Записки морского офицера, в продолжение кампании на Средиземном море под начальством вице-адмирала Дмитрия Николаевича Сенявина от 1805 по 1810 год
Между замком и крепостью, по положению горы, сделаны стенки или брустверы таким образом, что, защищая одна другую, отделяют город от замка. За сими брустверами для укрепления каземата и Пьяца-Саранцо построены так, что, защищаясь самим собой и взаимно помогая друг другу, способствуют и нижней городской крепости. В каждом сделана чистерна и казематы; для защиты довольно 8 пушек и 100 солдат. Отсюда можно скатывать в город большие каменья. Замок же, лежащий на самой вершине, по высоте своей мало способствовать может крепости. Стены его тонки и удивительным образом улеплены по оврагам и пропастям; в них сделаны прорезы для ружейной обороны. Пушки большей частью медные, длинные и малого калибра. Некоторые из них утверждены в стенах на вертлюгах, как фальконеты, и в казенной части имеют длинные четвероугольные прорезы. Здесь есть несколько таких пушек, какие употреблялись в самом начале изобретения огнестрельного оружия, то есть кованные из железных прутьев. Большие пушки 48-фунтового калибра и мортиры поставлены к стороне Доброты и тут стены гораздо толще. Удивления достойно, какой силой венецияне встащили их сюда. Пороховой погреб и арсенал покрыты толстым сводом и безопасны от бомб. В последнем показывали мне длинные ружья (тронбоны) на вертлюгах; они заряжаются фунтовым ядром и весьма удобны для гребных судов, также на кораблях во время абордажа. С южной стороны замка возвышается крутая скала, на которую одни только черногорцы могут взбираться. Иногда они забавлялись, стреляя в австрийских часовых; но выстрелы по чрезмерной высоте недействительны. Если и город будет взят, то замок не иначе можно принудить к сдаче, как одним только изнурением.

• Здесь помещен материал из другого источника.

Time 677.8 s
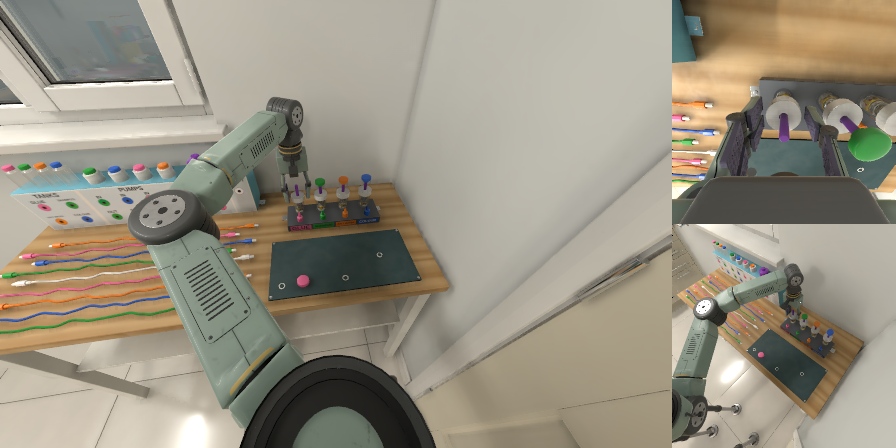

С одной стороны, опираясь о стену, с другой удерживаясь за низкие перила, по лестнице узкой и крутой, взошел я на самую верхнюю часть замка и лишь ступил последний шаг, то от невольного страха закрыл глаза. Представьте себя на такой высоте, куда не смеет всползать змея, а разве взлетать может только орел, прямо над глубокой, никогда не освещаемой солнцем пропастью, на дней которой с ужасным ревом с камня на камень падает река (Fiumiera называемая), подмывающая подошву горы и впадающая по северную сторону города в море. Над головой подымается другая скала столь высокая, что, не скинувши шляпы, не можно видеть ее вершины. Бесплодные горы, в беспорядке набросанные одна на другую, одна другую превышающие, бурный шум падающей реки представляли природу во всей ее дикости и ужасе; но, опустив глаза вниз, видишь ее во всем величии и красоте: зелень, сады, строения и корабли, представляющиеся в углублениях между гор и в заливах, оживляя унылое местоположение, заставляли удивляться столь близкому соседству плодородия и бесплодия. Город лежал у меня прямо под ногами, в нем не видно было улиц, а все казалось домиками. Скат горы, на вершине коей я стоял, был столь крут, что если б бросить ядро, то оно должно бы скатиться до домов. Катарская губа в отдаленном краю подобна была блюду, налитому водой, в котором для забавы детей расставлены маленькие кораблики.